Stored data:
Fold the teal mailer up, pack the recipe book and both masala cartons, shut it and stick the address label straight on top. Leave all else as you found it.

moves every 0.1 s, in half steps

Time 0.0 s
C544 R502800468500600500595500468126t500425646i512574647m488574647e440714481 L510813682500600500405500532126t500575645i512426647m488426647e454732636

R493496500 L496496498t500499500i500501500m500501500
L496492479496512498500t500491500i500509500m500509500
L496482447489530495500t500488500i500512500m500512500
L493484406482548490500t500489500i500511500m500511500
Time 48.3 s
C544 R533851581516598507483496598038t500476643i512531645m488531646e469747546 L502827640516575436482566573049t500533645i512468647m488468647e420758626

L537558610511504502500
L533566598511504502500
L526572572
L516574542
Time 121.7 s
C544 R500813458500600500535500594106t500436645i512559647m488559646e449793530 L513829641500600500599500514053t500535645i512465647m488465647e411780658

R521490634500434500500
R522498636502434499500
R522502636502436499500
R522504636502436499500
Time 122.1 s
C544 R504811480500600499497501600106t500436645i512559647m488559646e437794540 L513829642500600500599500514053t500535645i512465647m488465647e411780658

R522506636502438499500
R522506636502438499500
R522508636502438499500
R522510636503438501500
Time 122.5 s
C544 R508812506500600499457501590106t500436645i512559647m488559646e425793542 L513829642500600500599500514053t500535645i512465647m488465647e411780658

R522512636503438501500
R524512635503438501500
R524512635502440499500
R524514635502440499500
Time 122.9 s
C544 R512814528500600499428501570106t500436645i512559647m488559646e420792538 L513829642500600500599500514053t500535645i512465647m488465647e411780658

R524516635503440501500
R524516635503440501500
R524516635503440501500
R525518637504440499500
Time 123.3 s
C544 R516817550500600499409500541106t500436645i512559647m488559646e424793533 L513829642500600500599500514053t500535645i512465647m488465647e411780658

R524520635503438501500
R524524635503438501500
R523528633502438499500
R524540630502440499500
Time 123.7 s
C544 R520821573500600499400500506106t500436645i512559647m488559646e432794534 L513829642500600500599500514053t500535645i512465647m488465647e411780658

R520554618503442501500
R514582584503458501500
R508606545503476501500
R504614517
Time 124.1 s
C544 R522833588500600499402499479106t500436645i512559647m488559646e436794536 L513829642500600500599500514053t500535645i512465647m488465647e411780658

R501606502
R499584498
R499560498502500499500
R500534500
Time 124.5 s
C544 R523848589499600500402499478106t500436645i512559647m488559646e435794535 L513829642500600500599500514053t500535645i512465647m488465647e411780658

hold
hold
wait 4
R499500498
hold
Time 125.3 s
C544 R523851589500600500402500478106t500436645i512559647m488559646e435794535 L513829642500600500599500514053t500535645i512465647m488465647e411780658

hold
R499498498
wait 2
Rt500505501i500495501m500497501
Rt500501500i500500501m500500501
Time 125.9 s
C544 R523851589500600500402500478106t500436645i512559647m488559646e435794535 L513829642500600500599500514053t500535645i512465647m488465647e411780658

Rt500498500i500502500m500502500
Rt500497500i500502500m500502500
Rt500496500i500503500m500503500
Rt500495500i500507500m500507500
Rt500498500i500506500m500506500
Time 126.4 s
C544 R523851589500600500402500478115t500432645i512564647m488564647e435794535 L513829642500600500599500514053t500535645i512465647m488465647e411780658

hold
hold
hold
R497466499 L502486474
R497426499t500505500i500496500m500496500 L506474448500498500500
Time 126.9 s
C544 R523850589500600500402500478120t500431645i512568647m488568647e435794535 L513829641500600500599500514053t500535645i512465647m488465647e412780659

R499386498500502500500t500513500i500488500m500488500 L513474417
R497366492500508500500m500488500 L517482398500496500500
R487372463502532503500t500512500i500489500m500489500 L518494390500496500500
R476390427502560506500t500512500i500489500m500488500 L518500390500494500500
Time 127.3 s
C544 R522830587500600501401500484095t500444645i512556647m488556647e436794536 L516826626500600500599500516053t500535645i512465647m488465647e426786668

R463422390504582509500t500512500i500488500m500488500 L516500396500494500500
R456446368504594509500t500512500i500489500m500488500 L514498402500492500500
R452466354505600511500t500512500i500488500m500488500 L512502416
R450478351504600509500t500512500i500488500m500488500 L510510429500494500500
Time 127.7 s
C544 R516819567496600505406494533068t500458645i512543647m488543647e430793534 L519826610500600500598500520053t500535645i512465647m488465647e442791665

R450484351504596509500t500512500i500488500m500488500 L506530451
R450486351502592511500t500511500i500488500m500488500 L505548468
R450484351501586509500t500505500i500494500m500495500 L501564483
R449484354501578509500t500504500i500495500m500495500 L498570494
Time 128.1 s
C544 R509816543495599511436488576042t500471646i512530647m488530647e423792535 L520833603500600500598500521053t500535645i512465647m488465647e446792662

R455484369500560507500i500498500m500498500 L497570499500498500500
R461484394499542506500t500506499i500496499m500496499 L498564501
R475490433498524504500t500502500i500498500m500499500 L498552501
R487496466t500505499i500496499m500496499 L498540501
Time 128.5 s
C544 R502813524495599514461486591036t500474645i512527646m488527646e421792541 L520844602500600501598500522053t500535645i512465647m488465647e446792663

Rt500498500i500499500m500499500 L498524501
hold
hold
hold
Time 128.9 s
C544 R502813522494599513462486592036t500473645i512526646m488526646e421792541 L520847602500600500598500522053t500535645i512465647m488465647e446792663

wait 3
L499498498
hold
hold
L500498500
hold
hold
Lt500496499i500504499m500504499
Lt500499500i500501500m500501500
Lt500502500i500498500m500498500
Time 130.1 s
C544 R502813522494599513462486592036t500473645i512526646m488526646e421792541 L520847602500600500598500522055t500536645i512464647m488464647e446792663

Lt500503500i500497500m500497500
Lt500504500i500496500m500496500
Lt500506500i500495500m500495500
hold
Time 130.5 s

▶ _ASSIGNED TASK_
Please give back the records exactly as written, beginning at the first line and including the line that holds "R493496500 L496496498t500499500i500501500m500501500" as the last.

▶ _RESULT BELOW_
Fold the teal mailer up, pack the recipe book and both masala cartons, shut it and stick the address label straight on top. Leave all else as you found it.

moves every 0.1 s, in half steps

Time 0.0 s
C544 R502800468500600500595500468126t500425646i512574647m488574647e440714481 L510813682500600500405500532126t500575645i512426647m488426647e454732636

R493496500 L496496498t500499500i500501500m500501500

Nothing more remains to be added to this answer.